If necessary, Pakistan could supply the WS‑10 to Turkey, either under license or rebranded, effectively sidestepping direct Chinese involvement. Geopolitically, such an arrangement would exist in a gray zone, avoiding direct U.S. or Chinese scrutiny. Although the WS‑10 has a lower time‑between‑overhaul (roughly 2000–3000? hours compared to the F‑110’s 6000–8000), this limitation would be acceptable, since these engines would serve as an interim solution for the first 20–30 aircraft before transitioning fully to the TF‑35000.

 

[Spitfire9]

Aslo hurjet can be equiped with future Baykar 20k lbs engine or russian, chiba , europian one of US refuse to sell

Will add years of delay.

 

[Merzifonlu]

So the plan is to go with foreign engines for the prototypes and make the 20 block 10 planes with foreign engines if there are foreign engines available and introduce national engines when foreign engines are no longer available no matter what level of maturity is achieved with the national engine at the time.

There are two conditions for this plan to work.

1- The immature TF35000 engine must be capable of delivering the thrust values of the F110. In other words, we must be able to obtain at least 18,000 lbf dry thrust and 30,000 lbf wet thrust from the immature TF35000 engine.

2- The immature TF35000 engine must operate with sufficient reliability within the maintenance interval. Let's say the maintenance interval is 500 hours. We must be able to ensure that the engine will not explode during these 500 hours of flight time!

 

[Zafer]

There are two conditions for this plan to work.

1- The immature TF35000 engine must be capable of delivering the thrust values of the F110. In other words, we must be able to obtain at least 18,000 lbf dry thrust and 30,000 lbf wet thrust from the immature TF35000 engine.

2- The immature TF35000 engine must operate with sufficient reliability within the maintenance interval. Let's say the maintenance interval is 500 hours. We must be able to ensure that the engine will not explode during these 500 hours of flight time!

I feel confident TEI can deliver these requirements by '28. The engine's structural strength would be guarantied first, thrust level would be next. TBO hours would be stabilized at a respectable number going towards deployment.

China had problems manufacturing turbine blades at a good yield rate. We have no idea how well TEI will manage this situation but I am confident they are working for a good rate.

 

[Zafer]

One consideration about the Kaan engine development is whether TEI will employ the latest generation of turbine blade technology that they are working on or they will try out the previous generations that they already managed to make first. That is if they will employ single chrystal casting with cooling and coating or they will use additive technologies first. Or maybe there will be both and they can be offered as an option to different users. This is related to whether an early crop of engines can be made and used on an early batch of Kaan fighters which I can fondly call Prince Kaan.

 

[Yasar_TR]

One consideration about the Kaan engine development is whether TEI will employ the latest generation of turbine blade technology that they are working on or they will try out the previous generations that they already managed to make first. That is if they will employ single chrystal casting with cooling and coating or they will use additive technologies first. Or maybe there will be both and they can be kffered as an option to different users. This is related to whether an early crop of engines can be made and used on an early batch of Kaan fighter which I can fondly call Prince Kaan.

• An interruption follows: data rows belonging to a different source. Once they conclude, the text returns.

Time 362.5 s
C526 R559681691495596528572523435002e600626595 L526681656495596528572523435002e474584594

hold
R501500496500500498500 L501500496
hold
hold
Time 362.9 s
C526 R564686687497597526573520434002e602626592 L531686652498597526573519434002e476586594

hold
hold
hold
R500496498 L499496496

The additive technologies are not currently used in the manufacturing of HP turbine blades. These are the blades that are subjected to extreme heat. Hence need single crystal tech.

The conventional fabrication process for single-crystal nickel-based superalloy materials is directional solidification, which is classified as “casting”. With the rapid development of additive manufacturing technologies, a novel process for fabricating single-crystal superalloys has become possible. But this is still in development phase.
Single crystal materials exhibit better high-temperature strength and creep resistance than polycrystalline materials. Thus, nickel-based superalloys have been produced to satisfy the requirements for aero-engines and gas-turbine blades
By using Laser powder feeding method it has been made possible to produce by additive manufacturing of single crystal blades under lab conditions. But recently by using electron beam powder bed fusion, a breakthrough has been achieved and it has been possible to additively manufacture single crystal blades as good as directionally solidified casting. This is a tech that was used first time in post 2016 under lab conditions.
Although Electron beam method has been found to be very good; blades manufactured through this process has different creep and crack formation parameters to directionally solidified single crystal blades.

LP turbine blades have been manufactured with additive technologies and even friction welded to form blisks. The air flow temperatures in LP turbine sections are considerably lower. Hence more forgiving and better tolerances. But still I don’t know if any engines used in current fighter jets use any LP or HP blades manufactured with additive technologies. (Some articles claim EJ200 has such LP blisk turbine blades. But it is unconfirmed)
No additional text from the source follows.